L'omessa notifica della predetta ordinanza ai creditori iscritti non è causa di nullità della vendita forzata, né inficia l'effetto purgativo che le è proprio, ma è fonte di responsabilità extracontrattuale per il creditore inadempiente, con conseguente diritto dei creditori istanti al risarcimento del danno, ove la mancata partecipazione dal procedimento esecutivo, abbia arrecato loro un concreto pregiudizio economico. Ed infatti, incombe sul creditore leso dalla violazione dell'ultimo comma dell'art. 569 c.p.c., l'onere della prova dell'entità del danno e del nesso causale tra l'omissione ed il pregiudizio subito. A tali creditori è così consentito agire per il risarcimento dei danni ex art. 2043 c.c. contro il creditore procedente cui sia ascrivibile l'omissione (Così Cass. civ., 27 agosto 2014 n. 18336 cit., in relazione alla mancata notifica dell'ordinanza di vendita che conferma quanto già precisato da Cass. civ., 23 febbraio 2006, n. 4000, in Riv. es. forz., 2006, 422 in relazione alla mancata notifica dell'avviso di cui all'art. 498 c.p.c. Si tratta, in realtà, di un orientamento risalente a Cass., 2 maggio 1975, n. 1691 in Giust. civ. 1975, I, 1074 e in Foro it., 1976, I, 1664).

Riferimenti
  • Bongiorno, voce Espropriazione immobiliare, in Digesto disc. priv. - sez. civ., Torino 1992, VIII, 44;
  • Catalano, Il sistema delle vendite mobiliari riformato, in Giur. It., 2016, 2058;
  • Farina, Il nuovo regime della vendita e dell'assegnazione nell'espropriazione mobiliare, in Riv. es. forz., 2007, 247
  • Id., L'aggiudicazione nel sistema delle vendite forzate, Napoli 2012, 39 ss.;
  • Id., L'ennesima espropriazione immobiliare efficiente (ovvero accelerata, conveniente, rateizzata e cameralizzata, in Riv. dir. proc., 2016, 127 ss.;
  • Id., L'ordinanza di autorizzazione alla vendita, in AA. VV. Espropriazione forzata immobiliare e attività notarile, a cura di F. Di Marzio, M. Palazzo, Milano 2021, 353 ss.

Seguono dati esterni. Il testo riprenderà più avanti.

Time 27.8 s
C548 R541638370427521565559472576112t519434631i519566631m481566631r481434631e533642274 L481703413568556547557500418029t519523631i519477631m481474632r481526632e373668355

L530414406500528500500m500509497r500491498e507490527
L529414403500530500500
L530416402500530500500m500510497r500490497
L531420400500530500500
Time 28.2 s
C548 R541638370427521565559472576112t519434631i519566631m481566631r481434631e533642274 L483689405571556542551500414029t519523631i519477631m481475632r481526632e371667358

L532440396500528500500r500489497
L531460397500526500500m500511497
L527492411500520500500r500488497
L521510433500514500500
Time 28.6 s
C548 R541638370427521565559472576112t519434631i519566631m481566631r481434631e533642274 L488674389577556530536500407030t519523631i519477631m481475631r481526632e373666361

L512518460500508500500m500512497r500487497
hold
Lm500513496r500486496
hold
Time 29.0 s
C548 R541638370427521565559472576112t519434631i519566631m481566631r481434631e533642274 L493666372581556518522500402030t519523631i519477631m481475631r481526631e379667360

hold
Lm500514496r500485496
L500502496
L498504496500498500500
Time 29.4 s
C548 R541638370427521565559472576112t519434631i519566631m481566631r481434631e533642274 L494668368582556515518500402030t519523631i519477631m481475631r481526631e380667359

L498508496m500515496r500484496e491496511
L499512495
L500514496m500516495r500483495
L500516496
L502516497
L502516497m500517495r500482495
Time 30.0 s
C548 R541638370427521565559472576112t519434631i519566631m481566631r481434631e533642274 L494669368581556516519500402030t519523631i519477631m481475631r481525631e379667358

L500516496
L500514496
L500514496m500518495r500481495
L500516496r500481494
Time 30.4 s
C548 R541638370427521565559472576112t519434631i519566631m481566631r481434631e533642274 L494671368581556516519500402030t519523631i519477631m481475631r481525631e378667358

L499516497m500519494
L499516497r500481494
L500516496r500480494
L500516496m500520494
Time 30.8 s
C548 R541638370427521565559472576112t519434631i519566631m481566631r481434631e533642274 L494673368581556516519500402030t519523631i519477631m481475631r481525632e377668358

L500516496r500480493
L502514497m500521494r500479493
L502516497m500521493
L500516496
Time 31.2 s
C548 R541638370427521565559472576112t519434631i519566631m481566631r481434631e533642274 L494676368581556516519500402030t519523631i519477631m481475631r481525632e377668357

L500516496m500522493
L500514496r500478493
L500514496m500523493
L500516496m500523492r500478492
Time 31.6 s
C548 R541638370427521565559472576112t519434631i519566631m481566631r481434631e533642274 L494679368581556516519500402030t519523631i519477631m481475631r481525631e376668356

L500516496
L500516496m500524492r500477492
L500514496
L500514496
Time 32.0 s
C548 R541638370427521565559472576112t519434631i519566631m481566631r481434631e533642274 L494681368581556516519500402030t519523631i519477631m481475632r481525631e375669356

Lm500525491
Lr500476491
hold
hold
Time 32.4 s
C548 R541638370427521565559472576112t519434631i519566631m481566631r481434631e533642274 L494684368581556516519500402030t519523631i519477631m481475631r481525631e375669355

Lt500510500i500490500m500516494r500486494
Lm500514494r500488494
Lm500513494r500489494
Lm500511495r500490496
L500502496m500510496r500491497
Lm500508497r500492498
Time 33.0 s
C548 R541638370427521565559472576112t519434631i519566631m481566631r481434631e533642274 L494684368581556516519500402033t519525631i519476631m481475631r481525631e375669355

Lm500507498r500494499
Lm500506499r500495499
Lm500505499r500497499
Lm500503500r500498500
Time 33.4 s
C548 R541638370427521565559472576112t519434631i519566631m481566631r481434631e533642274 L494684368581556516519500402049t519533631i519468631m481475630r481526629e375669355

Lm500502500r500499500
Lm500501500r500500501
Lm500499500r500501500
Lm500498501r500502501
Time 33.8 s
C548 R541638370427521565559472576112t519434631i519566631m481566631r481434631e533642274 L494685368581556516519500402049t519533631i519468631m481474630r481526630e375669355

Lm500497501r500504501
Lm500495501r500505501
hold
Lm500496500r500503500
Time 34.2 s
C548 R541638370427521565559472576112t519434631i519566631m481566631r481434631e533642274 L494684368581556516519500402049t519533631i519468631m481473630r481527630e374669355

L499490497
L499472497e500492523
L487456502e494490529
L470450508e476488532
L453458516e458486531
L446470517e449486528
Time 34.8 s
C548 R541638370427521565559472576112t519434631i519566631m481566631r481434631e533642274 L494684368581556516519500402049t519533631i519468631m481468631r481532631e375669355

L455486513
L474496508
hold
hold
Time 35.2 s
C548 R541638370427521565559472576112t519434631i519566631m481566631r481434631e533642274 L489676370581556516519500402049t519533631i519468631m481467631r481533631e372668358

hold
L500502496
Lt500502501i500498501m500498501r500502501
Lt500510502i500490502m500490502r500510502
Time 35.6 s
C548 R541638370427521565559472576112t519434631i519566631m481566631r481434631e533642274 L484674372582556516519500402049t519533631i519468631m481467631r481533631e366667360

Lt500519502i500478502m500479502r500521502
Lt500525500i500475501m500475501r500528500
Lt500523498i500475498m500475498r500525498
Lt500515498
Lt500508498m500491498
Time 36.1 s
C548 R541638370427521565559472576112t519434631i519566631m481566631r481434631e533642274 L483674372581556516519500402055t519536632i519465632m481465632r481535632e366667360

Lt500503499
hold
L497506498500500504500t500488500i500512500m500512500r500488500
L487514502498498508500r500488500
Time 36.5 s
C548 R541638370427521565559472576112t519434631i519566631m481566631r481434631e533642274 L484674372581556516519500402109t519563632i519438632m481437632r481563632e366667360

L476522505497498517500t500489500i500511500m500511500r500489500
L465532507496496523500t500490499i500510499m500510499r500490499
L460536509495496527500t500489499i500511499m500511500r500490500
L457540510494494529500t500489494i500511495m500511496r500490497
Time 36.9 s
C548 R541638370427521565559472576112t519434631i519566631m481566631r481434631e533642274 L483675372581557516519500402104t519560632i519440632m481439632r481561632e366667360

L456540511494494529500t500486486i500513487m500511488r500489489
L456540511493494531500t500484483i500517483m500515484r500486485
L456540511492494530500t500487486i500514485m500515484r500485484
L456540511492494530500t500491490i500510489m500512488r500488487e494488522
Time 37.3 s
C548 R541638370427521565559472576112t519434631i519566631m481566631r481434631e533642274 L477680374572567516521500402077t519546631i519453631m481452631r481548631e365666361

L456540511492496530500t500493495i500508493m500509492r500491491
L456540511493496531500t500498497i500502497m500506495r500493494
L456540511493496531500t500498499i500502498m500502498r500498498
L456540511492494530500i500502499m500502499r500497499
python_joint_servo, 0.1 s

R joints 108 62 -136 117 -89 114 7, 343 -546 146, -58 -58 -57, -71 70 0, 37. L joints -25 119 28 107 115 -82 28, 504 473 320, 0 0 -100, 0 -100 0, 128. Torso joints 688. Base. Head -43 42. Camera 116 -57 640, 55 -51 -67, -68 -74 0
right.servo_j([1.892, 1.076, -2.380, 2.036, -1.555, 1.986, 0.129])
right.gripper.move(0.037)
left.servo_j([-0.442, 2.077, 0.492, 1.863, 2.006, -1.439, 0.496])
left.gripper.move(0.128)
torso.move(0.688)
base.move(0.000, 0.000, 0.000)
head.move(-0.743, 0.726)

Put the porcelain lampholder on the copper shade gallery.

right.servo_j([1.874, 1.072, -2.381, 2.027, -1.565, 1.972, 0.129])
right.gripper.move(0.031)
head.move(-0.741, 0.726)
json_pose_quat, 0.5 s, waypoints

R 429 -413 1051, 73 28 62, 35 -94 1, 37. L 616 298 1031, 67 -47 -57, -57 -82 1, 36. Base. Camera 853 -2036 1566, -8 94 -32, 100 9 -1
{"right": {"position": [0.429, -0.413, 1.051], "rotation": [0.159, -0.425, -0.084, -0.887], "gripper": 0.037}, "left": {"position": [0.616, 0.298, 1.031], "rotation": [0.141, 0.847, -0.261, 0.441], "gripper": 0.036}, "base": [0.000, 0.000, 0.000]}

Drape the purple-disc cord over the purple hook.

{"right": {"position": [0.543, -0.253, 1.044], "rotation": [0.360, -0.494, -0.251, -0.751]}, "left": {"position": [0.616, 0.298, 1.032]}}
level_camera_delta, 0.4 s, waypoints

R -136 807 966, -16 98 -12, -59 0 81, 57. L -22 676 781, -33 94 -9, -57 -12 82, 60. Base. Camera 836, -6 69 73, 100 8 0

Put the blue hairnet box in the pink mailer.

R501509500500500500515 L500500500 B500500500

  • Liccardo, I modelli decisionali della vendita coattiva nelle leggi 14 maggio 2005, n. 80, 28 dicembre 2005, n. 263 e 24 febbraio 2006, n. 52: ovvero della qualità delle leggi o delle leggi senza qualità, in Riv. es. forz., 2006,99 ss.;
  • Tedoldi, voce Vendita ed assegnazione forzata, in Dig. disc. priv., sez. civ., Torino 1999, XIX, 665.